Hi not that helpful but you can send 2 images but LLaVA model training did not have training data on 2 images so the result is arbitrary…
When I tried it the newest image is looked at and the previous ones were ignored.
I think you would need to retrain or fine-tune the LLaVA model which 2 image data
Thanks! This is what I was expecting. I saw the same kind of answers from the authors on their github as well. I guess we will need to wait for LLaVA 2.0 for this (LLaVA 1.6 just came out but I do not think it was trained on multi-image).
@alazia I think you are right re llava 1.6 but you could finetune any of these models with multi-image and it would work,.there is also image stitching approach (adding mutipe images into one and the feeding thatti the network) here is an example of this Multiple image embeds in one prompt? · Issue #12 · vikhyat/moondream · GitHub which shows it working… it s very prompt dependent and this seems to be the case with many llaava models
@sujitvasanth Yeah, but right now I do not have the bandwidth to do fine-tuning of VLMs, I was hoping for a zero-shot setup. You are right, the stitching approach is an option, but remember that your image input will be rescaled to the vision encoder size (e.g. 336x336 for LLaVA 1.5), which means that trying to put 2 images inside such a small resolution will make you lose a lot of details and pixel-level features.

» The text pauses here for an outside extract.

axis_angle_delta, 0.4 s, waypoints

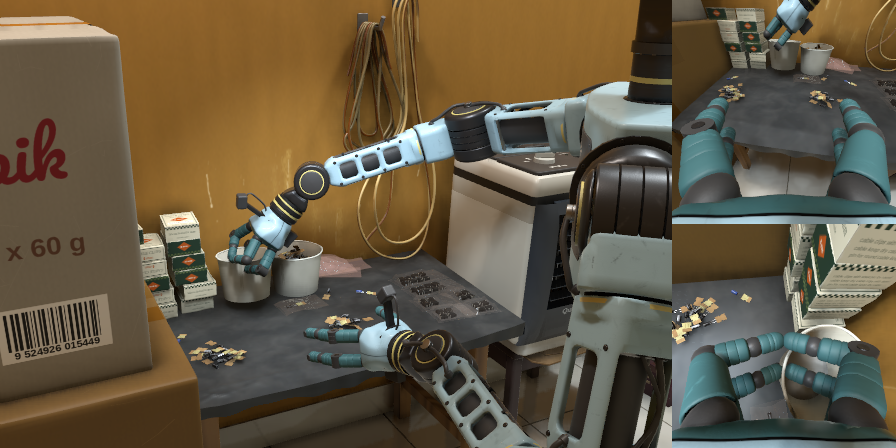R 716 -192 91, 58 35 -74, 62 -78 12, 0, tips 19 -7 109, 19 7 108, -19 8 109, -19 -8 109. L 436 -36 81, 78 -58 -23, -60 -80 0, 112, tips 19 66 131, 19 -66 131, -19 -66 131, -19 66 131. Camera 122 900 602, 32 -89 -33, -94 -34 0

The original LLaVa models were indeed not trained with interleaved images, but it’s now added in the docs on how to do that: LLaVa. The same goes for LLaVA-NeXT.
See also here where we discuss which ones could be useful for few-shot prompting.
Indeed, and another model which just got released which supports few-shots is Qwen2-VL, which is integrated natively in the Transformers library. See this tweet regarding sample usage.
Note that it’s a fast moving field so in about 2 weeks this model will again be surpassed by another one.